Authors: Asst. Prof. Shewale N.K. & Dr. Bhandare U.;

LEVERAGING AI FOR FRAUD DETECTION AND PREVENTION IN THE BANKING AND FINANCIAL SECTOR

Abstract

The integration of Artificial Intelligence (AI) into the Indian banking and financial sector has revolutionized fraud detection and prevention strategies. As digital transactions surge, financial frauds such as identity theft, phishing, and cybercrimes have become increasingly sophisticated. Traditional fraud detection methods often fail to identify evolving fraudulent patterns effectively. AI-driven solutions, including machine learning (ML), natural language processing (NLP), and predictive analytics, provide enhanced security by detecting anomalies and preventing fraud in real time. This research delves into AI’s role in safeguarding financial transactions in India by analysing its effectiveness, challenges, and implementation strategies. A mixed-method approach is used, incorporating industry reports, case studies, and expert interviews.

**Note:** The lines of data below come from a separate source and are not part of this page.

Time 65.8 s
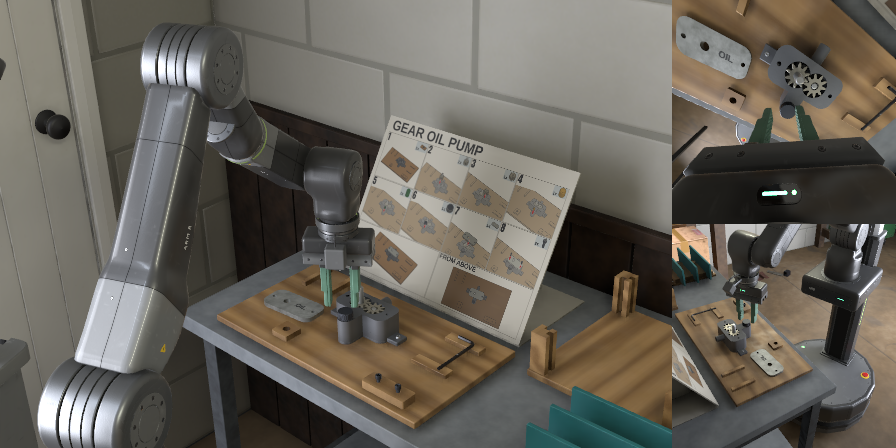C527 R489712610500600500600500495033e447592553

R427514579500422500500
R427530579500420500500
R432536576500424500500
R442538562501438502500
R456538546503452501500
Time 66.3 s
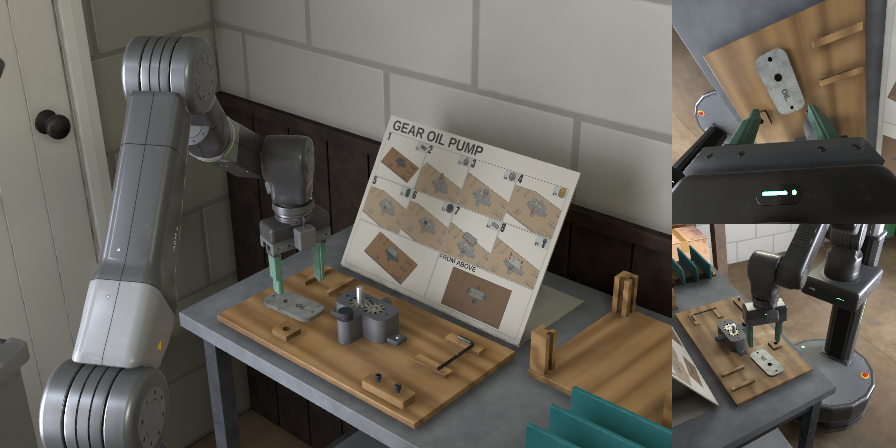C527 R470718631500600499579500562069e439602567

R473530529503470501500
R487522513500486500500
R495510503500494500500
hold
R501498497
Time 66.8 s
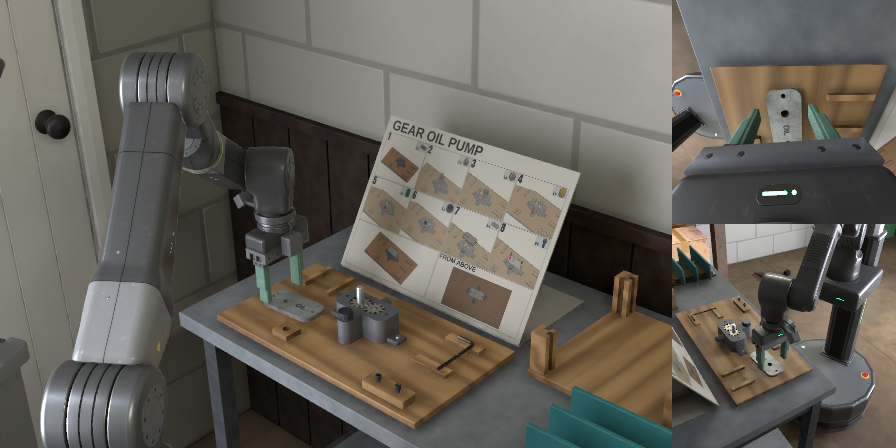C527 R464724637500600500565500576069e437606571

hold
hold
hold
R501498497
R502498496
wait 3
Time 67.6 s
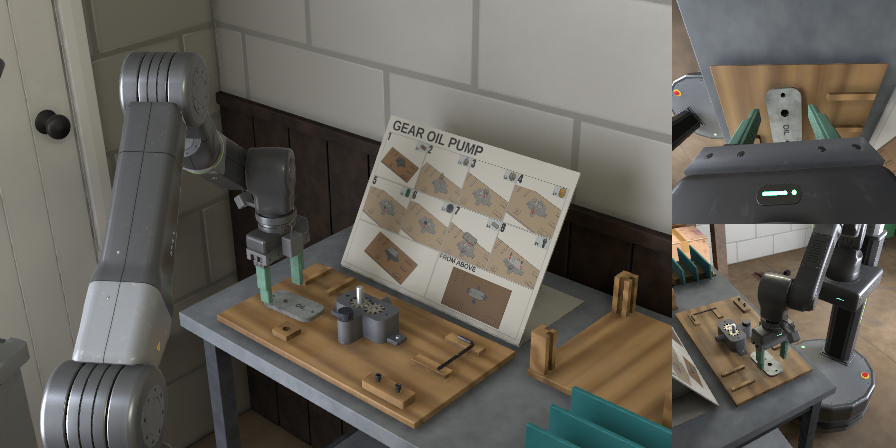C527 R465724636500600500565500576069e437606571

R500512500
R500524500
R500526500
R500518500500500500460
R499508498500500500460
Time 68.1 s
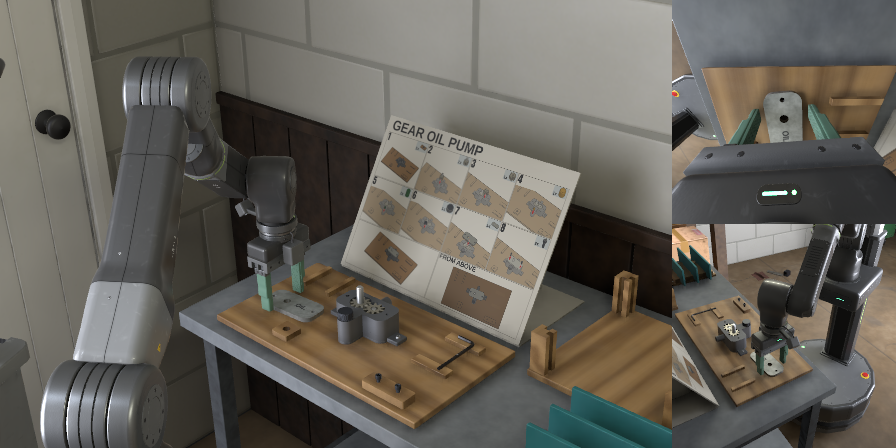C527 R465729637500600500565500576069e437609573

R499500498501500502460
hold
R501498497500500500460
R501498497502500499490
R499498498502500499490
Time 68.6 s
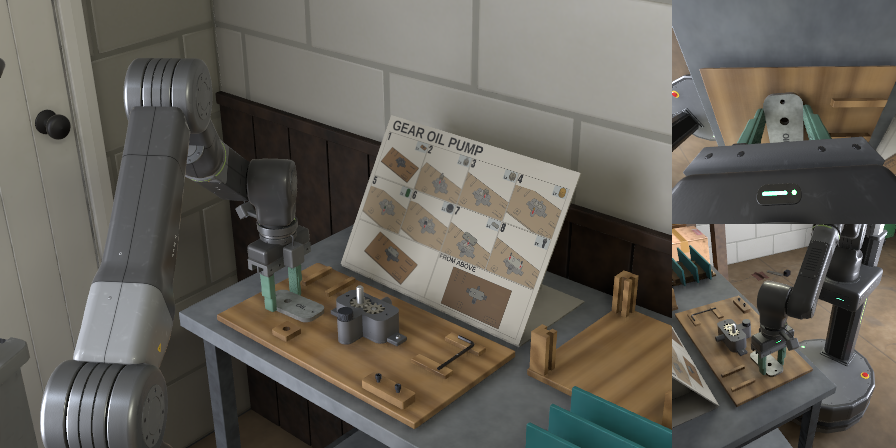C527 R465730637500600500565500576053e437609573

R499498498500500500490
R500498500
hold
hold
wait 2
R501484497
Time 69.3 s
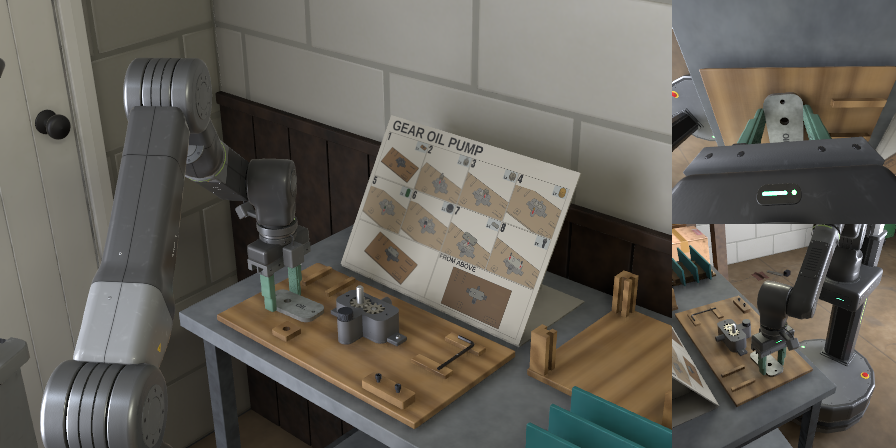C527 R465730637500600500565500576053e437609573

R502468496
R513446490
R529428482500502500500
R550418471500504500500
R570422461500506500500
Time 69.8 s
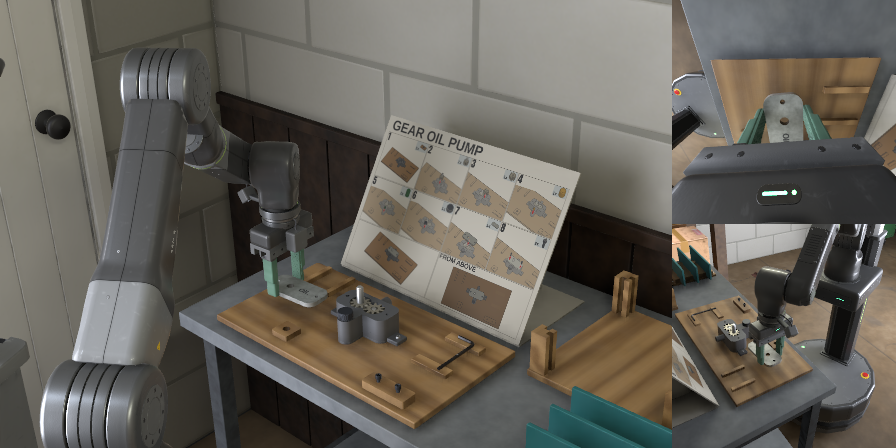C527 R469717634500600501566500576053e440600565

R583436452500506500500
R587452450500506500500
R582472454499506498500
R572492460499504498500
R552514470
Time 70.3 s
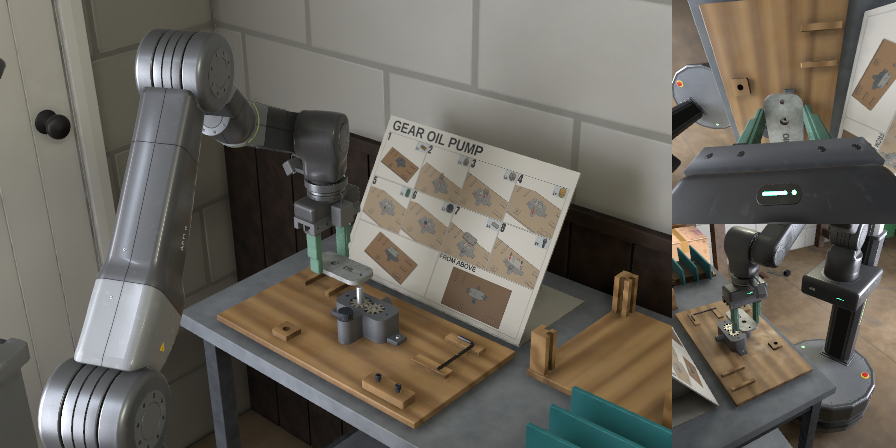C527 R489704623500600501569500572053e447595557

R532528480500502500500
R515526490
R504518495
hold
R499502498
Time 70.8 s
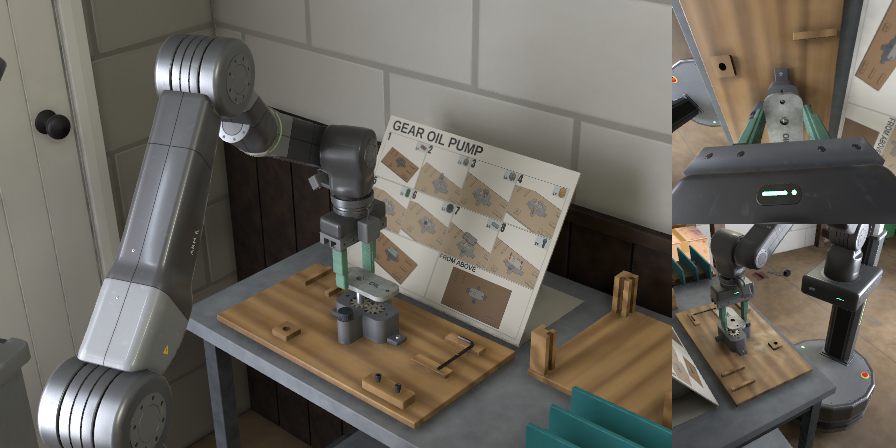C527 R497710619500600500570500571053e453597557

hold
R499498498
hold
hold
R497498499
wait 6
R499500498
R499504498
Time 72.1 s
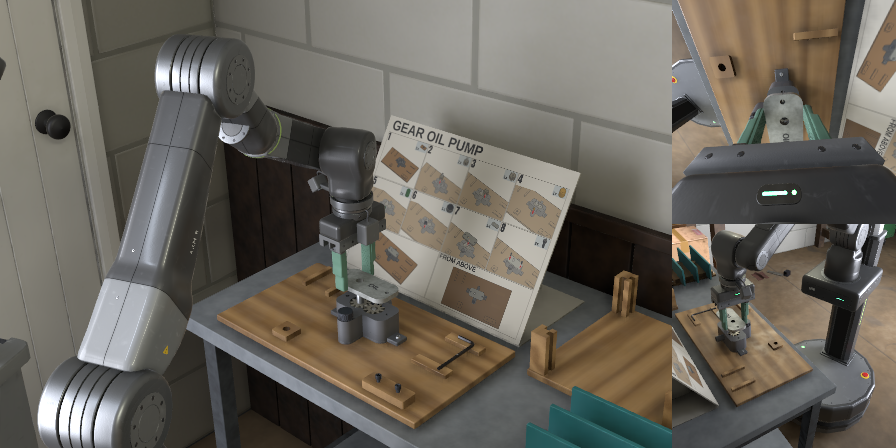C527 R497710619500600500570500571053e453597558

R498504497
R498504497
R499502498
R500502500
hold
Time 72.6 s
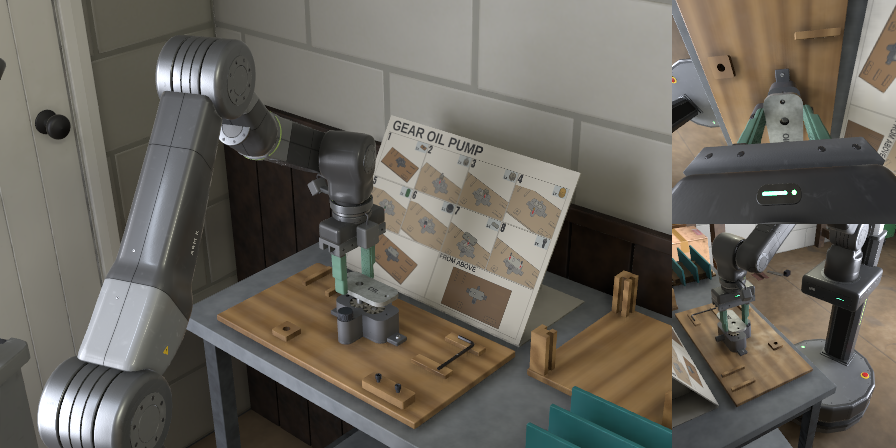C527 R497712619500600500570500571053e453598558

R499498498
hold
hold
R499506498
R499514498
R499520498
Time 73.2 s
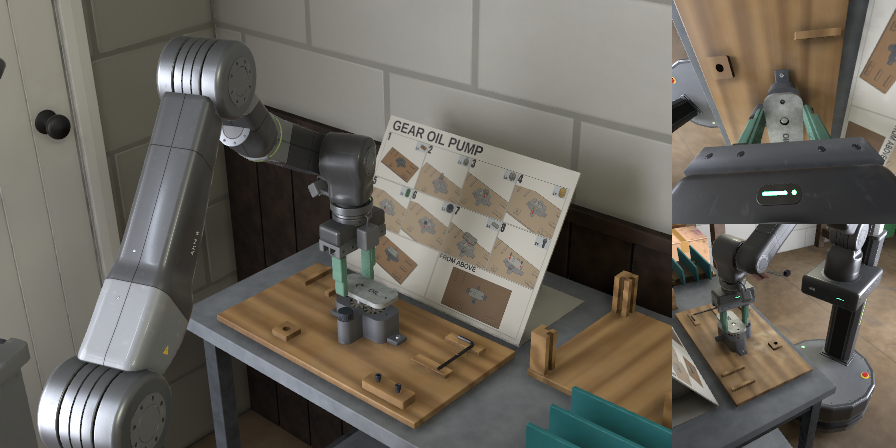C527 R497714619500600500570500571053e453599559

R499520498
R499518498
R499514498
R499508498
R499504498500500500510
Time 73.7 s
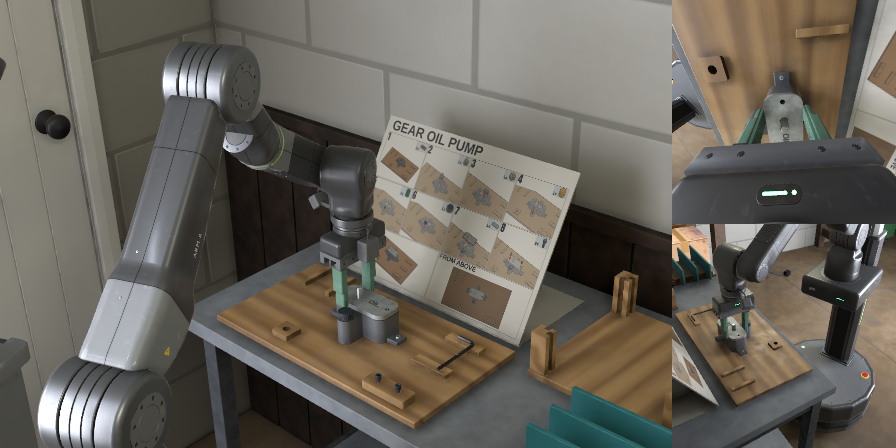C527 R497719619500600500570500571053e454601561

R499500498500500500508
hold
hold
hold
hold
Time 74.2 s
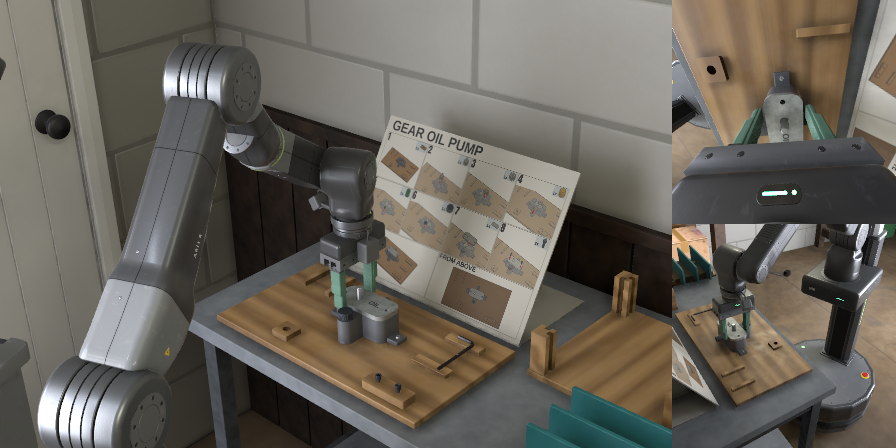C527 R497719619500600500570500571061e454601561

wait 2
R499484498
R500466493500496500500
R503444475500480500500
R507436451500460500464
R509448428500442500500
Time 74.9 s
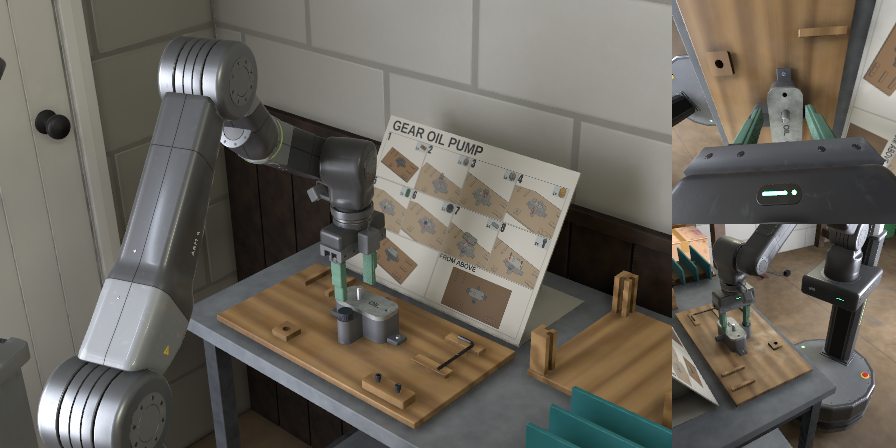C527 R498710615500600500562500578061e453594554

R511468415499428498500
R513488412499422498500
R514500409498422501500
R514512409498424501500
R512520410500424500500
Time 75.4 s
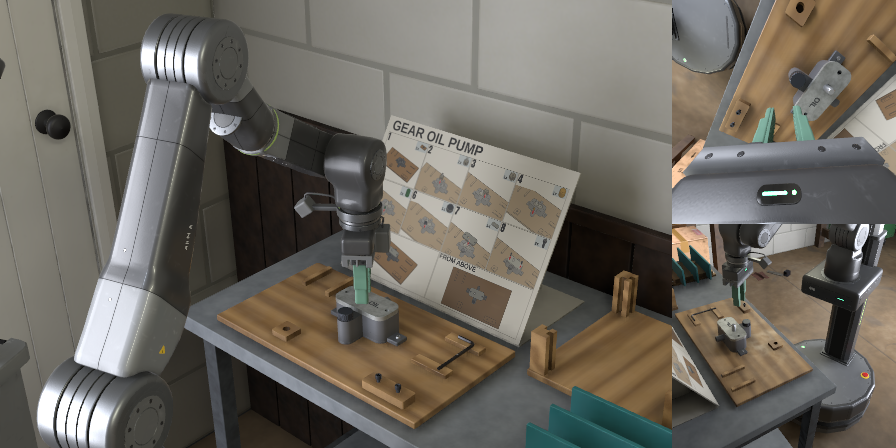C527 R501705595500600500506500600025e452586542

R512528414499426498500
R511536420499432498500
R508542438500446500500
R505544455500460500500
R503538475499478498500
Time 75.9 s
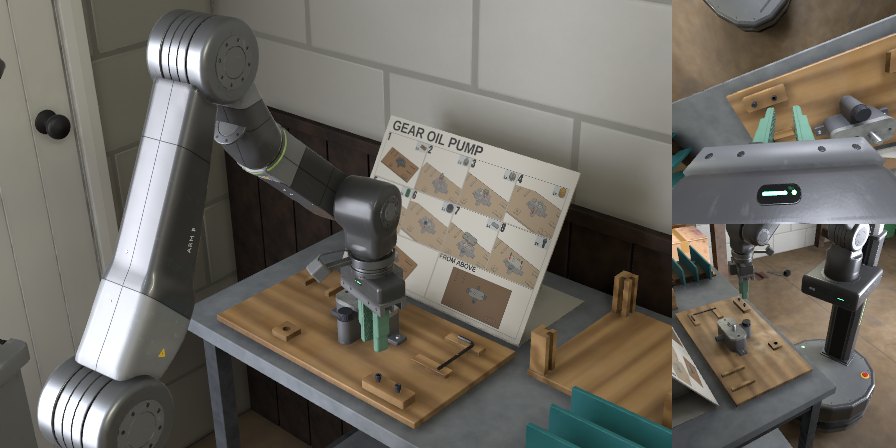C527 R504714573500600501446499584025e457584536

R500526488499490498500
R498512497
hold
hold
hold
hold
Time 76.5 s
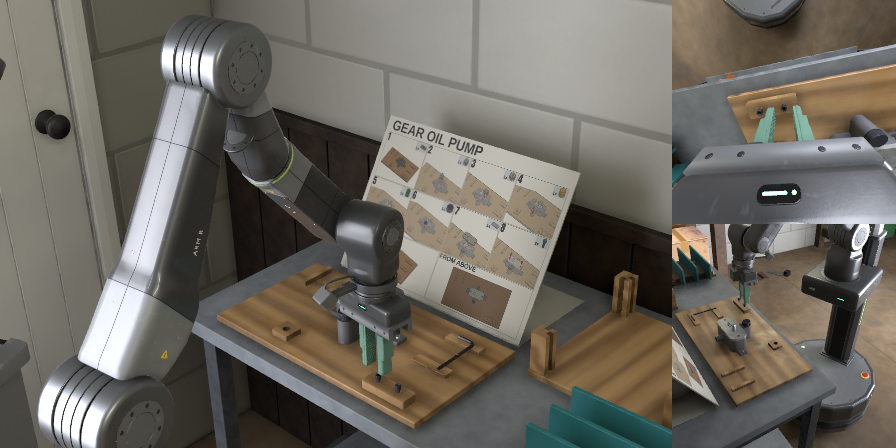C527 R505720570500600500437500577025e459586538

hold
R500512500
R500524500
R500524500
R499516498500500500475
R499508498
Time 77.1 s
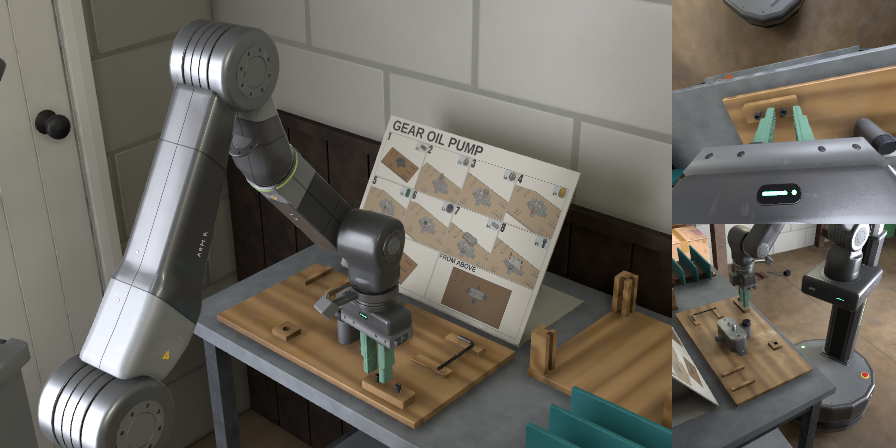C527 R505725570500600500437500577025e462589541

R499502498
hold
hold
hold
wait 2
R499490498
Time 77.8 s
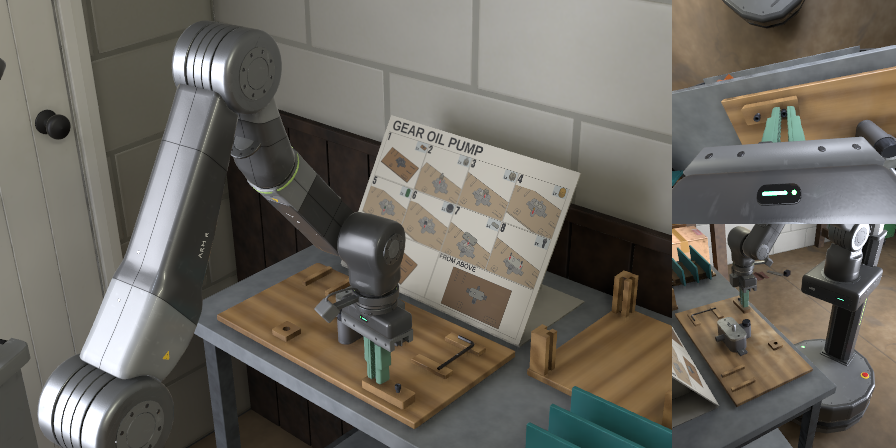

Findings indicate a substantial decline in fraudulent activities in banks that have adopted AI-driven solutions, improved transaction monitoring, and heightened customer trust. However, challenges such as regulatory compliance, data privacy concerns, and high implementation costs persist. Addressing these issues requires a balanced approach that combines AI-driven innovations with robust security frameworks. The study concludes with recommendations to enhance AI adoption in financial fraud prevention, ensuring a secure and trustworthy banking environment in India.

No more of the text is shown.